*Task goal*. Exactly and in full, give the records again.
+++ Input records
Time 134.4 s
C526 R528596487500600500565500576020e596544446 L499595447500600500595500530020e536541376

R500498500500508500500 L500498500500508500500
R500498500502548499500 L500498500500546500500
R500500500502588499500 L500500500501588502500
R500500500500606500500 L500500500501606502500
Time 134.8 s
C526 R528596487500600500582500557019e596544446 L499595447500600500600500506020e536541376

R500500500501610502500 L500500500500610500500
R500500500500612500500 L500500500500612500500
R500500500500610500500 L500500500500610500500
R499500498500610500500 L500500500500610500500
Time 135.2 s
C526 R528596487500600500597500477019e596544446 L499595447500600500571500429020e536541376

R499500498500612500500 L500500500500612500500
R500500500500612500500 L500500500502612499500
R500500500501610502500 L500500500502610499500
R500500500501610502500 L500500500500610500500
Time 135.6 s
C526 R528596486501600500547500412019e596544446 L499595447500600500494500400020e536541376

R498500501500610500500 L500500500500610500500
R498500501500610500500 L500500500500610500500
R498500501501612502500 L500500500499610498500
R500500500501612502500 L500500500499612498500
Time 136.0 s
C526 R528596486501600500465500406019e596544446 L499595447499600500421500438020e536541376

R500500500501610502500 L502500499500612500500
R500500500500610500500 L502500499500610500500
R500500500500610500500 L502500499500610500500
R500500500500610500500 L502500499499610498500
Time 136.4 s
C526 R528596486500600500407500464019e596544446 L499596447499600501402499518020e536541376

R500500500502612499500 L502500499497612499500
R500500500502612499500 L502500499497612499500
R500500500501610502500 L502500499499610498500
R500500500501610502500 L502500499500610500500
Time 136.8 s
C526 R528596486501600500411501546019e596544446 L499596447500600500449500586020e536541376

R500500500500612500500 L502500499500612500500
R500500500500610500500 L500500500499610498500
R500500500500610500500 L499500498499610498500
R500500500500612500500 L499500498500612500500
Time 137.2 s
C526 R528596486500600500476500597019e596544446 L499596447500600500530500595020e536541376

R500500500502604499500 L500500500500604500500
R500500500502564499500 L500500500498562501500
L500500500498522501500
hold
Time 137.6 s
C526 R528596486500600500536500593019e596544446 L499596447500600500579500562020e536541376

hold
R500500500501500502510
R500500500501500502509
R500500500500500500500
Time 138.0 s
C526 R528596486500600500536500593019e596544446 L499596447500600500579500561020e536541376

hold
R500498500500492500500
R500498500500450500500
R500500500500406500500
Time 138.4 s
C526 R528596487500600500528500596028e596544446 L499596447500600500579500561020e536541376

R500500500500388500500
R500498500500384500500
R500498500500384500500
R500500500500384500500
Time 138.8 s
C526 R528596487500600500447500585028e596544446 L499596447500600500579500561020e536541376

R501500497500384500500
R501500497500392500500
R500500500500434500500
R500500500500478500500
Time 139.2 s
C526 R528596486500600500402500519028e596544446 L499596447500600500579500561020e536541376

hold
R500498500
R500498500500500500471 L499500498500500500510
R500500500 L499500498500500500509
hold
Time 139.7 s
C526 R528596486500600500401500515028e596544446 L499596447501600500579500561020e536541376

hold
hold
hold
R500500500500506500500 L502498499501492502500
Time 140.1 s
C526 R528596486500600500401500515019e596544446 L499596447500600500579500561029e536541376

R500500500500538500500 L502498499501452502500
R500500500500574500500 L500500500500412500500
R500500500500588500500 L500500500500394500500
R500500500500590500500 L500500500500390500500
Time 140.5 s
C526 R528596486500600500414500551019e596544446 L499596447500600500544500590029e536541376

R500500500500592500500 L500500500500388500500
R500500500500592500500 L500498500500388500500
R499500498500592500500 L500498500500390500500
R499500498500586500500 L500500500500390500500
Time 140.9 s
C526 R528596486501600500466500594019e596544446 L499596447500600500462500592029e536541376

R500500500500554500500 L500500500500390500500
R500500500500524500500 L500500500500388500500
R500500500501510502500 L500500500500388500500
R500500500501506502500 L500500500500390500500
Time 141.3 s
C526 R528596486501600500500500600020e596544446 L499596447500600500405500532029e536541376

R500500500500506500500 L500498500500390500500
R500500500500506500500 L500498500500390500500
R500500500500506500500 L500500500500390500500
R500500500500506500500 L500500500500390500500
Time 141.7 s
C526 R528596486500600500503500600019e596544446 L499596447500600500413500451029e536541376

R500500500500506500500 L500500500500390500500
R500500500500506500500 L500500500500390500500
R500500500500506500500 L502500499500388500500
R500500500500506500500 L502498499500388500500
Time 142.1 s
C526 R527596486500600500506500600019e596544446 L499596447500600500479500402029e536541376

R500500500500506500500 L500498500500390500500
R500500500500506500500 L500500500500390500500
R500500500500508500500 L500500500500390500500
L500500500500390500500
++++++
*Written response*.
Time 134.4 s
C526 R528596487500600500565500576020e596544446 L499595447500600500595500530020e536541376

R500498500500508500500 L500498500500508500500
R500498500502548499500 L500498500500546500500
R500500500502588499500 L500500500501588502500
R500500500500606500500 L500500500501606502500
Time 134.8 s
C526 R528596487500600500582500557019e596544446 L499595447500600500600500506020e536541376

R500500500501610502500 L500500500500610500500
R500500500500612500500 L500500500500612500500
R500500500500610500500 L500500500500610500500
R499500498500610500500 L500500500500610500500
Time 135.2 s
C526 R528596487500600500597500477019e596544446 L499595447500600500571500429020e536541376

R499500498500612500500 L500500500500612500500
R500500500500612500500 L500500500502612499500
R500500500501610502500 L500500500502610499500
R500500500501610502500 L500500500500610500500
Time 135.6 s
C526 R528596486501600500547500412019e596544446 L499595447500600500494500400020e536541376

R498500501500610500500 L500500500500610500500
R498500501500610500500 L500500500500610500500
R498500501501612502500 L500500500499610498500
R500500500501612502500 L500500500499612498500
Time 136.0 s
C526 R528596486501600500465500406019e596544446 L499595447499600500421500438020e536541376

R500500500501610502500 L502500499500612500500
R500500500500610500500 L502500499500610500500
R500500500500610500500 L502500499500610500500
R500500500500610500500 L502500499499610498500
Time 136.4 s
C526 R528596486500600500407500464019e596544446 L499596447499600501402499518020e536541376

R500500500502612499500 L502500499497612499500
R500500500502612499500 L502500499497612499500
R500500500501610502500 L502500499499610498500
R500500500501610502500 L502500499500610500500
Time 136.8 s
C526 R528596486501600500411501546019e596544446 L499596447500600500449500586020e536541376

R500500500500612500500 L502500499500612500500
R500500500500610500500 L500500500499610498500
R500500500500610500500 L499500498499610498500
R500500500500612500500 L499500498500612500500
Time 137.2 s
C526 R528596486500600500476500597019e596544446 L499596447500600500530500595020e536541376

R500500500502604499500 L500500500500604500500
R500500500502564499500 L500500500498562501500
L500500500498522501500
hold
Time 137.6 s
C526 R528596486500600500536500593019e596544446 L499596447500600500579500562020e536541376

hold
R500500500501500502510
R500500500501500502509
R500500500500500500500
Time 138.0 s
C526 R528596486500600500536500593019e596544446 L499596447500600500579500561020e536541376

hold
R500498500500492500500
R500498500500450500500
R500500500500406500500
Time 138.4 s
C526 R528596487500600500528500596028e596544446 L499596447500600500579500561020e536541376

R500500500500388500500
R500498500500384500500
R500498500500384500500
R500500500500384500500
Time 138.8 s
C526 R528596487500600500447500585028e596544446 L499596447500600500579500561020e536541376

R501500497500384500500
R501500497500392500500
R500500500500434500500
R500500500500478500500
Time 139.2 s
C526 R528596486500600500402500519028e596544446 L499596447500600500579500561020e536541376

hold
R500498500
R500498500500500500471 L499500498500500500510
R500500500 L499500498500500500509
hold
Time 139.7 s
C526 R528596486500600500401500515028e596544446 L499596447501600500579500561020e536541376

hold
hold
hold
R500500500500506500500 L502498499501492502500
Time 140.1 s
C526 R528596486500600500401500515019e596544446 L499596447500600500579500561029e536541376

R500500500500538500500 L502498499501452502500
R500500500500574500500 L500500500500412500500
R500500500500588500500 L500500500500394500500
R500500500500590500500 L500500500500390500500
Time 140.5 s
C526 R528596486500600500414500551019e596544446 L499596447500600500544500590029e536541376

R500500500500592500500 L500500500500388500500
R500500500500592500500 L500498500500388500500
R499500498500592500500 L500498500500390500500
R499500498500586500500 L500500500500390500500
Time 140.9 s
C526 R528596486501600500466500594019e596544446 L499596447500600500462500592029e536541376

R500500500500554500500 L500500500500390500500
R500500500500524500500 L500500500500388500500
R500500500501510502500 L500500500500388500500
R500500500501506502500 L500500500500390500500
Time 141.3 s
C526 R528596486501600500500500600020e596544446 L499596447500600500405500532029e536541376

R500500500500506500500 L500498500500390500500
R500500500500506500500 L500498500500390500500
R500500500500506500500 L500500500500390500500
R500500500500506500500 L500500500500390500500
Time 141.7 s
C526 R528596486500600500503500600019e596544446 L499596447500600500413500451029e536541376

R500500500500506500500 L500500500500390500500
R500500500500506500500 L500500500500390500500
R500500500500506500500 L502500499500388500500
R500500500500506500500 L502498499500388500500
Time 142.1 s
C526 R527596486500600500506500600019e596544446 L499596447500600500479500402029e536541376

R500500500500506500500 L500498500500390500500
R500500500500506500500 L500500500500390500500
R500500500500508500500 L500500500500390500500
L500500500500390500500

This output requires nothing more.